Mukaddimede ise şöyle geçmiştir:

"Bütçe veya muvazene lafzı, Batılı bir ıstılah olup manası; devletin sağladığı gelirlerin, bu gelirlerin toplandığı yerlerin olduğu bölümlerin, bu yerlerin kollarının olduğu kısımların ve tahsil edilen meblağların beyan edilmesi yoluyla beyan edilmesidir. Ayrıca harcama yapılan yerlerin olduğu bölümlerin, bu yerlerin dallarının olduğu kısımların ve her kısımdaki mezkur işlerden her birine harcanan meblağların beyan edilmesi yoluyla devletin yaptığı harcamaların beyanı da belirlenir. İşte bütçenin veya muvazenenin vakıası budur. Müslümanlar ise bu vakıayı bilmiyorlardı. Onlar sadece Beyt-ul Mâl'i biliyorlar, gelirler onda toplanıyor ve harcamalar ondan yapılıyordu. Ancak Beyt-ul Mâl'e ait gelirlerin ve ondan harcamaların yapılıyor olması bütçe adıyla isimlendirilmemiş olsa da onun vakıasını oluşturmaktadır. Bundan dolayı bu lafzın ıstılahi anlamında alınmasında bir mania yoktur ki o, gelirler bölümü, harcamalar bölümü ve bunlardan her birinin bölümünün toplamıdır. Buna göre devletin bir bütçesi veya muvazenesi olmalı ve bu bütçe Beyt-ul Mâl'e bağlanmalıdır."

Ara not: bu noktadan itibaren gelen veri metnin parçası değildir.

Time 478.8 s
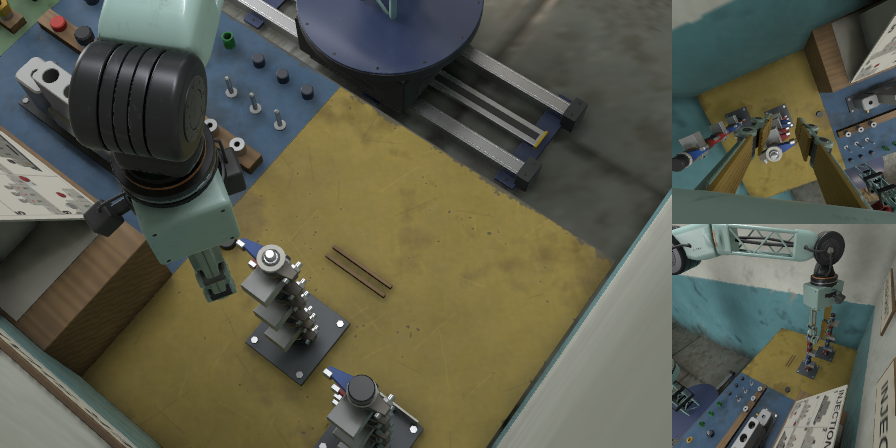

"Bölümleri, kısımları ve bunlara konulacak meblağlarıyla bu bütçenin hazırlanmasına gelince; şeri hükümler bunu belirlemiştir. Zira şeri hükümler gelerek haraç ve fey gibi gelirleri belirlediği gibi harcamaların keyfiyetini de belirlemiştir. Kesinlikle harcama yapılması gereken ve ancak mal olduğunda harcama yapılması gereken şeyler de sabittir. Dolayısıyla şeri hükümler gelerek gelirleri de harcamaları da belirlemiştir. Dolayısıyla da buna göre bütçenin bölümleri daimî bölümler olur. Çünkü bunları şeri hükümler belirlemiş ve şeri hüküm ise daimi olup değişmez. Bütçenin kısımları ise yağmurla sulanan arazilerin haracı ve sulama ile sulanan arazilerin haracı veya benzerleri gibi bütçeden dallanan kollardır. Bunları Halife belirler. Çünkü bunlar, işlerin gözetilmesinden ve Halifenin görüşü ile içtihadına terkedilmiş şeylerdendir. Belirlenecek meblağlar da böyledir. Çünkü meblağlar, cizye, harac ve benzerlerinin miktarında olduğu gibi Halifenin görüşüne ve içtihadına göre belirlenir. Çünkü bunlar, Halifeye bağlı olan şeylerdendir. Dolayısıyla Beyt-ul Mâl'in gelirleri, Beyt-ul Mâl'in harcamaları ve Beyt-ul Mâl'de şeriatın belirlemediği şeylerin tasarrufunu Halifenin görüşüne ve içtihadına bağlı kılınmasına ilişkin şeri hükümlerin delilleri olur. İşte bu üç delil; gelirlerin delilleri, harcamaların delilleri ve İmamın işleri gözetmesinin delili, bu maddenin delilleridir. Madem ki Halifenin kendi görüşüne ve içtihadına göre gelirlerin kısımlarını, her kısma konulacak meblağları, harcamaların kısımlarını ve her kısma ait meblağları belirleme hakkı vardır o halde gerek kısımları gerekse gelirler yada harcamalar için olsun her kısma ait meblağlarıyla devlet için yıllık bir bütçenin belirlenmesinde bir mania yoktur. Yasak olan şey gelirleri ve harcamalarıyla bütçenin bölümleri için yıllık bir bütçenin belirlenmesidir. Çünkü bunları şeri hükümler belirlemiştir. Dolayısıyla bunlar daimidir."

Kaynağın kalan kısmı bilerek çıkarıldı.